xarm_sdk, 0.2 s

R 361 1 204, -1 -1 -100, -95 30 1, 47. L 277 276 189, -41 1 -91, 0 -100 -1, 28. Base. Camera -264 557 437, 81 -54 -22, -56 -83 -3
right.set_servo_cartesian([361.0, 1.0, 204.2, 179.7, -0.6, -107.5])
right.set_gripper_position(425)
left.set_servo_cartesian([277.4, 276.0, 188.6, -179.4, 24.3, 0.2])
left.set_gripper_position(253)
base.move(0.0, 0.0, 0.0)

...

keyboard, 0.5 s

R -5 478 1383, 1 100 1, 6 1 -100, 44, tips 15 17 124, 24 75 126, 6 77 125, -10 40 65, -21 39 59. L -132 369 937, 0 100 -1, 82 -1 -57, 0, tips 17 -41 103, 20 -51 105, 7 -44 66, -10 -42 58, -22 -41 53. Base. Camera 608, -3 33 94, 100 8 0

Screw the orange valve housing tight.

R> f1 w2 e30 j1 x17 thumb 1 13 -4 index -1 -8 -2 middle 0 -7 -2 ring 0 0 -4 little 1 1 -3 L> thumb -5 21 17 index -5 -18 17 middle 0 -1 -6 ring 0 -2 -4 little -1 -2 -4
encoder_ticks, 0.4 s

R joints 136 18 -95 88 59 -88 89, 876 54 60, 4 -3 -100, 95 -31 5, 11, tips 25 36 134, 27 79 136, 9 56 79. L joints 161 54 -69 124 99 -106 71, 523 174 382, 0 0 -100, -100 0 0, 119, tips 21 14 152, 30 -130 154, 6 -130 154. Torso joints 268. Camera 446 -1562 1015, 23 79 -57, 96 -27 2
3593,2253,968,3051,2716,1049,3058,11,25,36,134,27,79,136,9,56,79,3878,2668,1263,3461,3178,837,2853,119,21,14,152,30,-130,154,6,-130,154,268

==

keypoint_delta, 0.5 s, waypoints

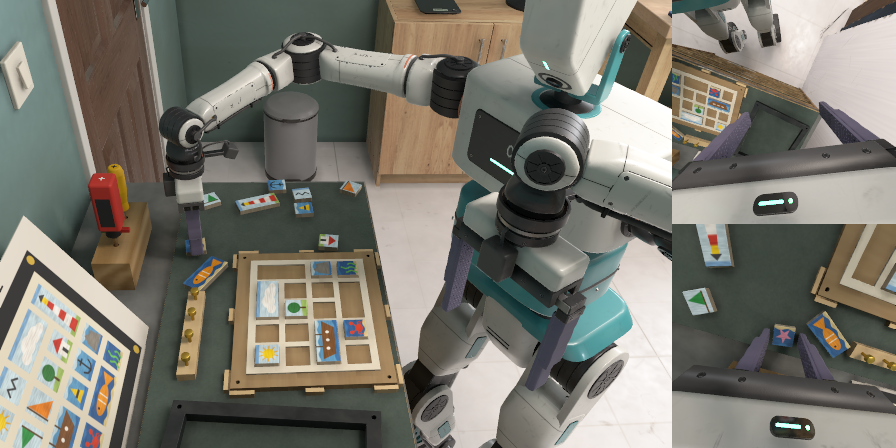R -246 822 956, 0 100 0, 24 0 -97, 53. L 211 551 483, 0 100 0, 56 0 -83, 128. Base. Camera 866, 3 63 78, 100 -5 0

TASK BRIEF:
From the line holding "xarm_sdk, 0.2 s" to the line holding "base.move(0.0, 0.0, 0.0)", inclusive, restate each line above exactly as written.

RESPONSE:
xarm_sdk, 0.2 s

R 361 1 204, -1 -1 -100, -95 30 1, 47. L 277 276 189, -41 1 -91, 0 -100 -1, 28. Base. Camera -264 557 437, 81 -54 -22, -56 -83 -3
right.set_servo_cartesian([361.0, 1.0, 204.2, 179.7, -0.6, -107.5])
right.set_gripper_position(425)
left.set_servo_cartesian([277.4, 276.0, 188.6, -179.4, 24.3, 0.2])
left.set_gripper_position(253)
base.move(0.0, 0.0, 0.0)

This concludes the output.